Small Mindoro forest mouse

Scientific classification
- Kingdom: Animalia
- Phylum: Chordata
- Class: Mammalia
- Order: Rodentia
- Family: Muridae
- Genus: Apomys
- Species: A. minor
- Binomial name: Apomys minor Heaney, Balete, M. R. M. Duya, M. V. Duya, Kyriazis, Rickart, Steppan, & Rowsey, 2025

= Small Mindoro forest mouse =

- Genus: Apomys
- Species: minor
- Authority: Heaney, Balete, M. R. M. Duya, M. V. Duya, Kyriazis, Rickart, Steppan, & Rowsey, 2025

Species of rodent

The small Mindoro forest mouse (Apomys minor) is a species of rodent in the family Muridae, from the genus Apomys, in the subgenus Megapomys. It is found only in the island of Mindoro in the Philippines where was found at elevations between 300 and 1,280 m above sea level. Its natural habitat secondary lowland forest with an open canopy.
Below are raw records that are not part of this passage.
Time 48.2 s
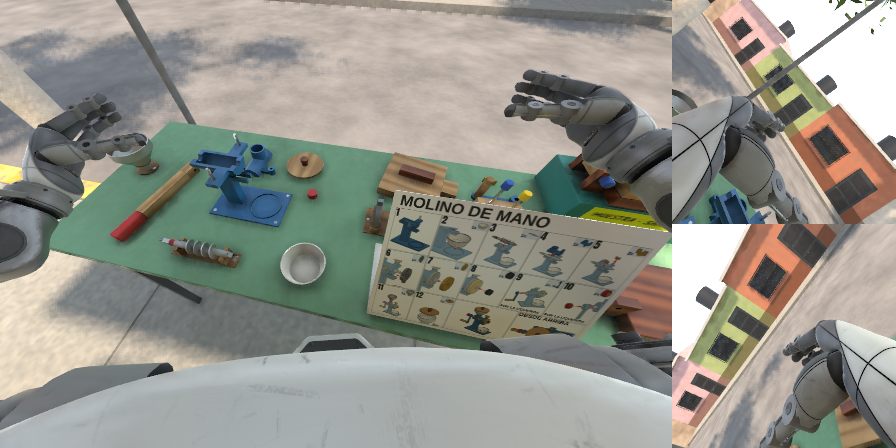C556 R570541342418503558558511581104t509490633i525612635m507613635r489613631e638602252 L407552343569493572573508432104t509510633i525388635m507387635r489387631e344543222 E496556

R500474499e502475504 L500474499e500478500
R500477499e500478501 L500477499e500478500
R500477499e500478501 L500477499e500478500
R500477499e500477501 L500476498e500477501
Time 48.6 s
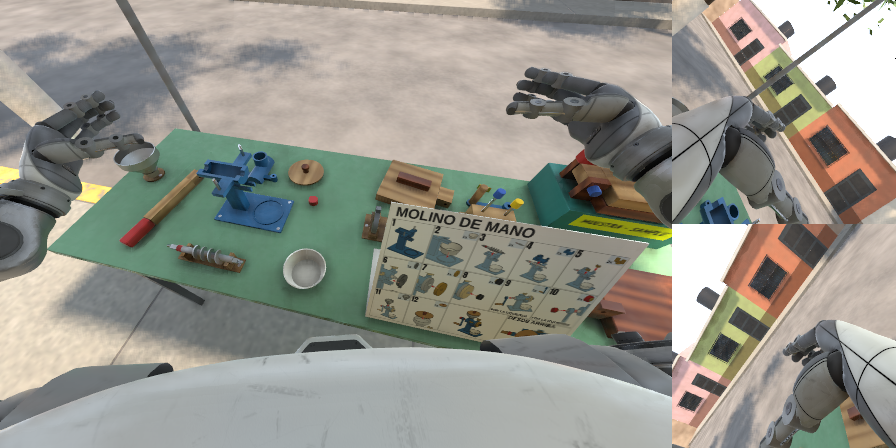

The species is characterized by its small size, brown fur at the back, and bellies that are pale brown. It has a head–body length of 122 mm. Males (57–65 g) and females (57–66 g) weigh roughly the same. The conservation status of the species is not evaluated.

==Distribution==
The species is known only from Mindoro Island, particularly in Mt Alibug and Mt. Wood, in the Mts. Iglit-Baco National Park.

==Etymology==
The species named was derived from Latin minor, in reference to its small size.